“The next speaker is Mrs. Allen Thatcher,” announced the chairman, beaming inanely as a man always does when it becomes his grateful privilege to present a pretty woman to an audience. Having known Marian a long time, it was almost too much for my composure to behold her there, beyond question the best-dressed woman in the senate chamber, with a single American Beauty thrust into her coat, and a bewildering rose-trimmed hat crowning her fair head. A pleasant sight anywhere on earth, this daughter of the Honorable Morton Bassett, sometime senator from Fraser; but her appearance in the legislative hall long dominated by her father confirmed my faith in the ultimate adjustments of the law of compensations. I had known Marian of old as an expert golfer and the most tireless dancer at Waupegan; but that speech broke all her records.
Great is the emotional appeal of a pretty woman in an unapproachable hat, but greater still the power of the born story-teller! I knew that Marian visited Elizabeth House frequently and told stories of her own or gave recitations at the Saturday night entertainments; but this was Marian with a difference. She stated facts and drove them home with anecdotes. It was a vigorous, breathless performance, and the manufacturers’ attorney confessed afterward that she had given him a good trouncing. When she concluded (I remember that her white-gloved hand smote the speaker’s desk with a sharp thwack at her last word), I was conscious that the applause was started by a stout, bald gentleman whom I had not noticed before. I turned to look at the author of this spontaneous outburst and found that it was the Honorable Edward G. Thatcher, whose unfeigned pride in his daughter-in-law was good to see.
When the applause had ceased, Mrs. Owen sighed deeply and ejaculated: “Well, well!”

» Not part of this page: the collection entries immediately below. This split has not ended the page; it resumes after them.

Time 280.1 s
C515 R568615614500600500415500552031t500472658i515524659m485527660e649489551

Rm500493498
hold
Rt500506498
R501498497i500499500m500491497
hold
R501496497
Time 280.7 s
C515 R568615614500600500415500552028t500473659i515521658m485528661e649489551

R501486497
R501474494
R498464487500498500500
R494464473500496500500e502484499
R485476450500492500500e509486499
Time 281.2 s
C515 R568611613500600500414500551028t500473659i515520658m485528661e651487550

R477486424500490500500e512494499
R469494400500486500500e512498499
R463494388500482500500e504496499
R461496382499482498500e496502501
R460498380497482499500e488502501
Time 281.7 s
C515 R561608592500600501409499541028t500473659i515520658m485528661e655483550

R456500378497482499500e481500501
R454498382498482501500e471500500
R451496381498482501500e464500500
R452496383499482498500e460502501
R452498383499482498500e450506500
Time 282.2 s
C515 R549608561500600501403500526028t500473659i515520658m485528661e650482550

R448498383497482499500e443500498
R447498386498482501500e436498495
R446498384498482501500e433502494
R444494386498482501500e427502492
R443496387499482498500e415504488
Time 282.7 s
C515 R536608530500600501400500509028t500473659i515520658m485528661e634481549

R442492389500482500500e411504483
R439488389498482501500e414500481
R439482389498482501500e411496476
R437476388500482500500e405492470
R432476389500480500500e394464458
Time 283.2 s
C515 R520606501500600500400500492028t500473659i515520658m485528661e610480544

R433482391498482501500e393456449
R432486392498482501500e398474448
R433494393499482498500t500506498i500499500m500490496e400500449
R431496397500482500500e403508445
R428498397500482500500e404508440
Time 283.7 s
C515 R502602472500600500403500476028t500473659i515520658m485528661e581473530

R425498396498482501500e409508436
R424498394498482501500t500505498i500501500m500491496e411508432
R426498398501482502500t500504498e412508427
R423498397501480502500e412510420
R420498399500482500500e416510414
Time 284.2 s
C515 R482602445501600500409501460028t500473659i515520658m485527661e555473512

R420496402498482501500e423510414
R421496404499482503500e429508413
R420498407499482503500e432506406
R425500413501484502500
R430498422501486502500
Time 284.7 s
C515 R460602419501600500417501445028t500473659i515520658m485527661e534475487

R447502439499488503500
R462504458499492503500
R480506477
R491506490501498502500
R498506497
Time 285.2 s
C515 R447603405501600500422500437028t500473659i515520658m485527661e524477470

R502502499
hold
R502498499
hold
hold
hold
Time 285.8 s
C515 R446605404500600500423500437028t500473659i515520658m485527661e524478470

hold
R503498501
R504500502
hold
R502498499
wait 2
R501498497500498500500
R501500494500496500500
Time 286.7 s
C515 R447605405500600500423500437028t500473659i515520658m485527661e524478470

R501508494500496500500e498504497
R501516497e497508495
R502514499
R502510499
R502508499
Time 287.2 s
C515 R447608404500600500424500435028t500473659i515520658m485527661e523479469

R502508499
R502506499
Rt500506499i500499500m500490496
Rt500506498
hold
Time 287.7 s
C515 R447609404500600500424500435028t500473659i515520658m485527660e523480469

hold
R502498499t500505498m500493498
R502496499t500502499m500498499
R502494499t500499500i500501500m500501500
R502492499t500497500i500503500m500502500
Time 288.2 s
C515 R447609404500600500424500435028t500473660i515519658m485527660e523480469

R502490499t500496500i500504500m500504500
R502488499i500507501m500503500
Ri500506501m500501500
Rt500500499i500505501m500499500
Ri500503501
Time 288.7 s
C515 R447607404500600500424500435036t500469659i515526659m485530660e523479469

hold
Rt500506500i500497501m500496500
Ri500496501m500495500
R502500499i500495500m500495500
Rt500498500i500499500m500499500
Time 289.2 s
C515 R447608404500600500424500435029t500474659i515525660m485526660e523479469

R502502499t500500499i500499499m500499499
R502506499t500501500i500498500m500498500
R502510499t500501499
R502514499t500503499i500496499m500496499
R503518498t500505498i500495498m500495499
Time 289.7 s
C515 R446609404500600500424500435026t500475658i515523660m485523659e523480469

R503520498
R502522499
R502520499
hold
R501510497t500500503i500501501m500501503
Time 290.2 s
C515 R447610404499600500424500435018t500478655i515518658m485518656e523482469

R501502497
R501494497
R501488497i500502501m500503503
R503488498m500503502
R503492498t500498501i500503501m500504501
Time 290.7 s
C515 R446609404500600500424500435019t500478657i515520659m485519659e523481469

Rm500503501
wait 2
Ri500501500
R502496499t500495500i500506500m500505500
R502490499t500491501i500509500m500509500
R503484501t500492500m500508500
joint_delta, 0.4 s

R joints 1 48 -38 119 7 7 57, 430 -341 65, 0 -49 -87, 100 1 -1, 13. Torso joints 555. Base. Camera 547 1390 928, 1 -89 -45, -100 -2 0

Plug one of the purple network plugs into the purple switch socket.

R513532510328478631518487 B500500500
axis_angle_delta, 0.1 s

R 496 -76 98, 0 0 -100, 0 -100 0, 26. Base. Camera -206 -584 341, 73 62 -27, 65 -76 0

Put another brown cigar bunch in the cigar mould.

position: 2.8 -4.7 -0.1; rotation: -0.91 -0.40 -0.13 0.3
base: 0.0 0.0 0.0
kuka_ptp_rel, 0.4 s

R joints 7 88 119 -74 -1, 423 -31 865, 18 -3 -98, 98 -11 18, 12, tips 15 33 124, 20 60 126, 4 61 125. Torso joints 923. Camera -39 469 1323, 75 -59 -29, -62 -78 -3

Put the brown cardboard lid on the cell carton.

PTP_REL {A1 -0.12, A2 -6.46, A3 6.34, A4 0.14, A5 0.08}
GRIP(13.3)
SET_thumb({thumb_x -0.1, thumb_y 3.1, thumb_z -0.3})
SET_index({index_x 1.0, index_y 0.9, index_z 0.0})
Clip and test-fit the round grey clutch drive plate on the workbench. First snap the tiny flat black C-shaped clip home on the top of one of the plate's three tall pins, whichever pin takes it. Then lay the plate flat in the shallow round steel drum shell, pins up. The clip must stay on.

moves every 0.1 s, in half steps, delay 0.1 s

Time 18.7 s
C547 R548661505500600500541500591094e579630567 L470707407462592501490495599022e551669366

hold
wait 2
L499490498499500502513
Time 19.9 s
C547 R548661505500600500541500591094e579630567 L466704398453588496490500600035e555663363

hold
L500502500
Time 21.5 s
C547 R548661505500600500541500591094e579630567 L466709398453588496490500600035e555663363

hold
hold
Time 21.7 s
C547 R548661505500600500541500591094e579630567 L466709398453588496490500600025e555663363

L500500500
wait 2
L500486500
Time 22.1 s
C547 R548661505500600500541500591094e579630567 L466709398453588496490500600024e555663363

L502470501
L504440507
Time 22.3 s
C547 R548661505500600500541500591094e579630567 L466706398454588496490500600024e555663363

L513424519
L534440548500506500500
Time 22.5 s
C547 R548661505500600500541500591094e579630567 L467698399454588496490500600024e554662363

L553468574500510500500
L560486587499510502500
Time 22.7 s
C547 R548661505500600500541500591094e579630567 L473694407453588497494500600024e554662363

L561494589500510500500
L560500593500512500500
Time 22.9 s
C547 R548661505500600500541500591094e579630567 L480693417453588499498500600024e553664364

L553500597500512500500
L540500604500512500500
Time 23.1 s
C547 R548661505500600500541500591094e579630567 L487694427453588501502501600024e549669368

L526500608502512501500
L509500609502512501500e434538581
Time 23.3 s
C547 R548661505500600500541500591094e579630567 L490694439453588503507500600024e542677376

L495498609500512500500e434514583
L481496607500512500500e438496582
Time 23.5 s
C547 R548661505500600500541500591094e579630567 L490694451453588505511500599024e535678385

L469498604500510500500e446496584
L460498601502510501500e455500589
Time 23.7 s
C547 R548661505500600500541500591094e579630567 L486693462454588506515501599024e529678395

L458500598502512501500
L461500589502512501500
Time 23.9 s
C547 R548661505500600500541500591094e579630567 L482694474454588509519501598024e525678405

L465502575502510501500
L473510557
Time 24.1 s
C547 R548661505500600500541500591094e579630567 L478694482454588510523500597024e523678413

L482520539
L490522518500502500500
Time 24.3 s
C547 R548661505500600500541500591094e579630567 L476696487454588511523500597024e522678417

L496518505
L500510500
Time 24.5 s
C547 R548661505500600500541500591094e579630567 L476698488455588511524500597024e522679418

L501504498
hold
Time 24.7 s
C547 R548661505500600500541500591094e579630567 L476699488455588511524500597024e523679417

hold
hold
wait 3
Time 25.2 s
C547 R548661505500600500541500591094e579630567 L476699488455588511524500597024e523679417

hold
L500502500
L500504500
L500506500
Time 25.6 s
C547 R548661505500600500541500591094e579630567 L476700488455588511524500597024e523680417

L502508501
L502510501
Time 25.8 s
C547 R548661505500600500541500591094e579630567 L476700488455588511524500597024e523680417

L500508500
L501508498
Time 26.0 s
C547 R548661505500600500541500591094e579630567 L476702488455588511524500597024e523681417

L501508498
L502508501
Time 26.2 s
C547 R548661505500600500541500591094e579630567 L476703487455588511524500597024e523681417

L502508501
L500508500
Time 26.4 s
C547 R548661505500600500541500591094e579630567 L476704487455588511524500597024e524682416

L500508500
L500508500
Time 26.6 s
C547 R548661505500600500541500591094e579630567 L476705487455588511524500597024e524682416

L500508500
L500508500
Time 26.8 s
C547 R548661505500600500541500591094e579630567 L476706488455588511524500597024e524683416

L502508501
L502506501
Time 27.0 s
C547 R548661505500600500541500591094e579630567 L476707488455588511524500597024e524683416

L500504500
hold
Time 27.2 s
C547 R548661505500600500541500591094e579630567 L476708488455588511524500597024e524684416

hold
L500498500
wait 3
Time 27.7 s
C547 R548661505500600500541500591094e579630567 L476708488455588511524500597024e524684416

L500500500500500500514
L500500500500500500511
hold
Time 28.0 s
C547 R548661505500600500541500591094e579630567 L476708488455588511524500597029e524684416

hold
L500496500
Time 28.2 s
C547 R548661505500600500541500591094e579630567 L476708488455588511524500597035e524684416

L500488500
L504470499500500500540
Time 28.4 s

As we walked home Aunt Sally grew talkative. “I used to say it was all in the Book of Job and believed it; but there are some things that Job didn’t know after all. When I put Marian on the board of trusteees of E-lizabeth House School, it was just to make good feeling in the family, and I didn’t suppose she would attend a meeting; but she’s one of the best women on that job. And E-lizabeth”—I loved the way she drawled the name, and repeated it—“E-lizabeth says they couldn’t do without her. I guess between ’em those girls will make E-lizabeth House School go right. That investment will be a dividend payer. And there’s Morton Bassett, that I never took much stock in, why, he’s settled down to being a decent and useful citizen. There ain’t a better newspaper in the country than the ‘Courier,’ and that first editorial, up at the top of the page every morning, he writes himself, and it’s got a smack to it—a kind of pawpaw and persimmon flavor that shows it’s honest. I guess settling up that Canneries business cost him some money, but things had always come too easy for Morton. And now that they’ve moved down here, Hallie’s cheered up a good deal, and she shows signs of being cured of the sanatorium habit.”